En plus de l’ouvrage philosophique qu’il s’était proposé d’écrire, Mayrand a longtemps désiré publier un volume de souvenirs. Ayant été pendant tant d’années rédacteur en chef de « La Presse » puis de « La Patrie », il avait eu connaissance, avait été témoin de faits extrêmement intéressants qui ne sont pas connus du public, qui ont été jalousement tenus secrets. Il avait été témoin de marchandages politiques, il avait vu bien des bassesses, bien des injustices. Il connaissait les tares, le manque de conscience de personnages apparemment respectables. Mayrand aurait pu écrire un livre que le public aurait dévoré, un livre qui lui aurait valu la renommée. Il ne l’a pas écrit. C’est sa délicatesse, une délicatesse comme il ne s’en rencontre plus, qui a paralysé sa plume. Il songeait aux humiliations, aux amères railleries qu’auraient endurées les personnages dont il aurait révélé les peu odorants secrets. Et aussi, il était au courant de bien des décadences, de bien des déchéances et il prenait en pitié ces victimes du sort. Il ne voulait pas rendre leur infortune plus cruelle en la faisant connaître.
La poésie qui enivrait l’âme de Joseph-Marie Mélançon dans sa jeunesse, qui lui a permis dans son âge mûr, alors qu’il était devenu prêtre d’exprimer ses rêves de beauté dans des poèmes qui font notre admiration, est aujourd’hui la consolation de ses vieux jours. Connu dans le monde des lettres sous le pseudonyme de Lucien Rainier (prénom et nom de famille de deux de ses condisciples du Séminaire), l’abbé Mélançon s’est fait connaître très tôt comme artiste inspiré. Il était né poète et il l’a été toute sa vie. Avec l’amour de Dieu, il avait celui de la poésie et ainsi, il a vécu de très belles heures. Aujourd’hui, il approche du terme de ses jours avec la satisfaction d’avoir été fidèle à sa double vocation : celle de prêtre et celle de poète.

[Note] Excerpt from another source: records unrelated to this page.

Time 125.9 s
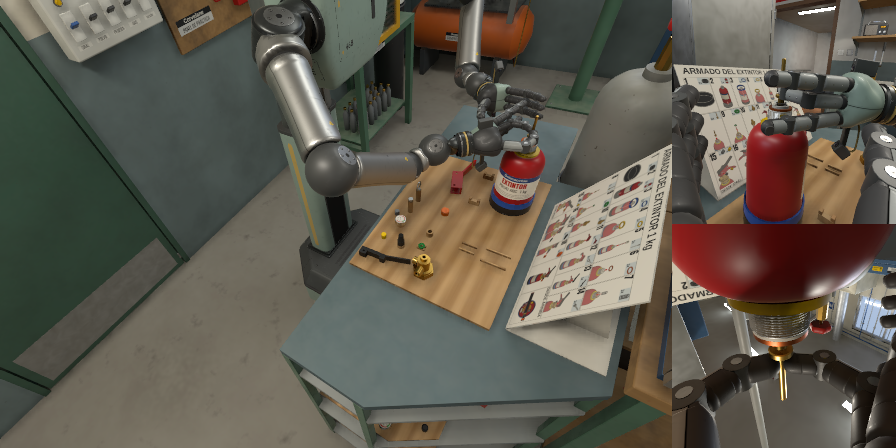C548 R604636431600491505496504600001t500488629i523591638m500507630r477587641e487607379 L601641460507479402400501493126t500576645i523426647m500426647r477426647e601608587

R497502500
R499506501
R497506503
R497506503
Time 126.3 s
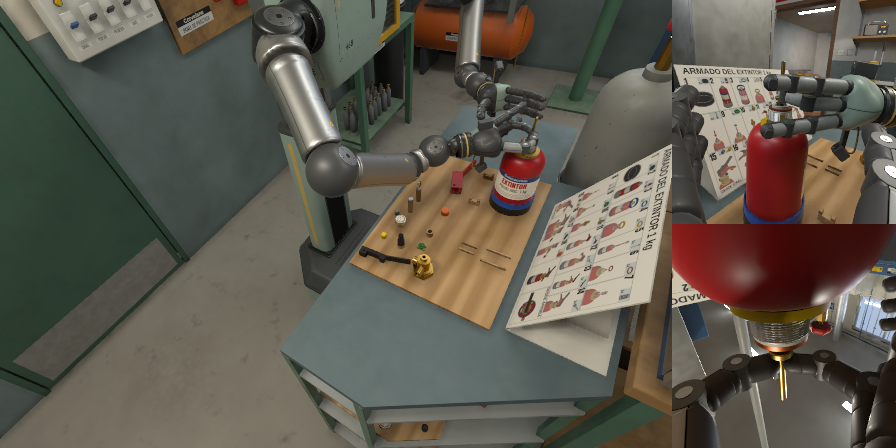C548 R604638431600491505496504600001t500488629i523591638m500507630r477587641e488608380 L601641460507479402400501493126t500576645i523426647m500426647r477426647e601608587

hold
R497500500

Tout comme Charles Gill, Ferland écrivait la nuit. Comme il l’a dit, il avait horreur de « la ville inhumaine, férocement bruyante et bouillonnante avec ses autos criards et assassins et ses radios et ses tramways ». Alors, il travaillait lorsque la fourmillière humaine est plongée au sommeil, que la cité est silencieuse, et ne se levait qu’à midi pour le déjeuner-dîner.